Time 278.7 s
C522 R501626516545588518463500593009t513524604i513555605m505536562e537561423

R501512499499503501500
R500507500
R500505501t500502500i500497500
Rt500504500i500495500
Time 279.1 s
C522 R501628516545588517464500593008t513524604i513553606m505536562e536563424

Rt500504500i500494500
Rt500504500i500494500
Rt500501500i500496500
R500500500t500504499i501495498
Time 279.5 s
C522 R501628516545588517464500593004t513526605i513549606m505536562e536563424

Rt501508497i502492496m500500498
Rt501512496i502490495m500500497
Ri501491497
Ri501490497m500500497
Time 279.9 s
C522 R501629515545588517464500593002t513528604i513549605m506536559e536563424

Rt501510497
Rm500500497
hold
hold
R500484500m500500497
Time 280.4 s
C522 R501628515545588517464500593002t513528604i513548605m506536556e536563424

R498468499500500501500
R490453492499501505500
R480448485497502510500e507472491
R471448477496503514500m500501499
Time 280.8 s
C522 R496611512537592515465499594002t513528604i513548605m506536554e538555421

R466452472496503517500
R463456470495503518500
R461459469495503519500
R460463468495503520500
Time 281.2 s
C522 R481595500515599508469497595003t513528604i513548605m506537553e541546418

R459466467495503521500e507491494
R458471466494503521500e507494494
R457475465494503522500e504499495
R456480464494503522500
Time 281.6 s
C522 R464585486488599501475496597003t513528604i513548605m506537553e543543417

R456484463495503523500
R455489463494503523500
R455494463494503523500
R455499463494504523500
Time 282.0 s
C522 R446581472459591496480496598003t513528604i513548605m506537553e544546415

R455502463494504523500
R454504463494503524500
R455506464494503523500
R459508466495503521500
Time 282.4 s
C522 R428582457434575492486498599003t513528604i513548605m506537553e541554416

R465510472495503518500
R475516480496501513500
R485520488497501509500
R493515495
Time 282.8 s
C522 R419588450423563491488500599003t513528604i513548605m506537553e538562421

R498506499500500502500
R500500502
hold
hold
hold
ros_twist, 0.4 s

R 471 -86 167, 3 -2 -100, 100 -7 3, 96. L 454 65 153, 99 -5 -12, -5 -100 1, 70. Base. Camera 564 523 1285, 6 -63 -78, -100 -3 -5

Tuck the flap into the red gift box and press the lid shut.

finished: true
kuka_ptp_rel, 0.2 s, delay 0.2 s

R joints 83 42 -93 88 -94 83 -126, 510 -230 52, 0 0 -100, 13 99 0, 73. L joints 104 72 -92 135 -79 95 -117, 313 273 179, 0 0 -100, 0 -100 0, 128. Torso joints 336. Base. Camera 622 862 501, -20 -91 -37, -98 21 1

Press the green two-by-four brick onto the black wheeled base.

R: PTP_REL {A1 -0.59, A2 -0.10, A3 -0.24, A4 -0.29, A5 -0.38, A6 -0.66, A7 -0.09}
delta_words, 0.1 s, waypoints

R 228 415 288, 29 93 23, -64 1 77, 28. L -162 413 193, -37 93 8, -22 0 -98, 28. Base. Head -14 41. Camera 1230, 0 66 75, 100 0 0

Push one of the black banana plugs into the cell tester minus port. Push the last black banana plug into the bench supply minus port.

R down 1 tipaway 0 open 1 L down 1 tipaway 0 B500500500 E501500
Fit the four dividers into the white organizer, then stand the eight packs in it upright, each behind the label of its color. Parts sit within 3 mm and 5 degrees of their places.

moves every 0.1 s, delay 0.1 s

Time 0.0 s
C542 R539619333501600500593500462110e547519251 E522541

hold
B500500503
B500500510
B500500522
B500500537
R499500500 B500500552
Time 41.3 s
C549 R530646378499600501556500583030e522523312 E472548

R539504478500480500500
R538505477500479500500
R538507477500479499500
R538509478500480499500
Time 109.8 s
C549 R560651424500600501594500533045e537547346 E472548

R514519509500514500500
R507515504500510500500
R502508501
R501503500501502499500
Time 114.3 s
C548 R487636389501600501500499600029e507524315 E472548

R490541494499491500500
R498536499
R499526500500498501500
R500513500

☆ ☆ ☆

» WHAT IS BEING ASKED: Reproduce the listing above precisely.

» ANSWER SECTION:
Time 278.7 s
C522 R501626516545588518463500593009t513524604i513555605m505536562e537561423

R501512499499503501500
R500507500
R500505501t500502500i500497500
Rt500504500i500495500
Time 279.1 s
C522 R501628516545588517464500593008t513524604i513553606m505536562e536563424

Rt500504500i500494500
Rt500504500i500494500
Rt500501500i500496500
R500500500t500504499i501495498
Time 279.5 s
C522 R501628516545588517464500593004t513526605i513549606m505536562e536563424

Rt501508497i502492496m500500498
Rt501512496i502490495m500500497
Ri501491497
Ri501490497m500500497
Time 279.9 s
C522 R501629515545588517464500593002t513528604i513549605m506536559e536563424

Rt501510497
Rm500500497
hold
hold
R500484500m500500497
Time 280.4 s
C522 R501628515545588517464500593002t513528604i513548605m506536556e536563424

R498468499500500501500
R490453492499501505500
R480448485497502510500e507472491
R471448477496503514500m500501499
Time 280.8 s
C522 R496611512537592515465499594002t513528604i513548605m506536554e538555421

R466452472496503517500
R463456470495503518500
R461459469495503519500
R460463468495503520500
Time 281.2 s
C522 R481595500515599508469497595003t513528604i513548605m506537553e541546418

R459466467495503521500e507491494
R458471466494503521500e507494494
R457475465494503522500e504499495
R456480464494503522500
Time 281.6 s
C522 R464585486488599501475496597003t513528604i513548605m506537553e543543417

R456484463495503523500
R455489463494503523500
R455494463494503523500
R455499463494504523500
Time 282.0 s
C522 R446581472459591496480496598003t513528604i513548605m506537553e544546415

R455502463494504523500
R454504463494503524500
R455506464494503523500
R459508466495503521500
Time 282.4 s
C522 R428582457434575492486498599003t513528604i513548605m506537553e541554416

R465510472495503518500
R475516480496501513500
R485520488497501509500
R493515495
Time 282.8 s
C522 R419588450423563491488500599003t513528604i513548605m506537553e538562421

R498506499500500502500
R500500502
hold
hold
hold
ros_twist, 0.4 s

R 471 -86 167, 3 -2 -100, 100 -7 3, 96. L 454 65 153, 99 -5 -12, -5 -100 1, 70. Base. Camera 564 523 1285, 6 -63 -78, -100 -3 -5

Tuck the flap into the red gift box and press the lid shut.

finished: true
kuka_ptp_rel, 0.2 s, delay 0.2 s

R joints 83 42 -93 88 -94 83 -126, 510 -230 52, 0 0 -100, 13 99 0, 73. L joints 104 72 -92 135 -79 95 -117, 313 273 179, 0 0 -100, 0 -100 0, 128. Torso joints 336. Base. Camera 622 862 501, -20 -91 -37, -98 21 1

Press the green two-by-four brick onto the black wheeled base.

R: PTP_REL {A1 -0.59, A2 -0.10, A3 -0.24, A4 -0.29, A5 -0.38, A6 -0.66, A7 -0.09}
delta_words, 0.1 s, waypoints

R 228 415 288, 29 93 23, -64 1 77, 28. L -162 413 193, -37 93 8, -22 0 -98, 28. Base. Head -14 41. Camera 1230, 0 66 75, 100 0 0

Push one of the black banana plugs into the cell tester minus port. Push the last black banana plug into the bench supply minus port.

R down 1 tipaway 0 open 1 L down 1 tipaway 0 B500500500 E501500
Fit the four dividers into the white organizer, then stand the eight packs in it upright, each behind the label of its color. Parts sit within 3 mm and 5 degrees of their places.

moves every 0.1 s, delay 0.1 s

Time 0.0 s
C542 R539619333501600500593500462110e547519251 E522541

hold
B500500503
B500500510
B500500522
B500500537
R499500500 B500500552
Time 41.3 s
C549 R530646378499600501556500583030e522523312 E472548

R539504478500480500500
R538505477500479500500
R538507477500479499500
R538509478500480499500
Time 109.8 s
C549 R560651424500600501594500533045e537547346 E472548

R514519509500514500500
R507515504500510500500
R502508501
R501503500501502499500
Time 114.3 s
C548 R487636389501600501500499600029e507524315 E472548

R490541494499491500500
R498536499
R499526500500498501500
R500513500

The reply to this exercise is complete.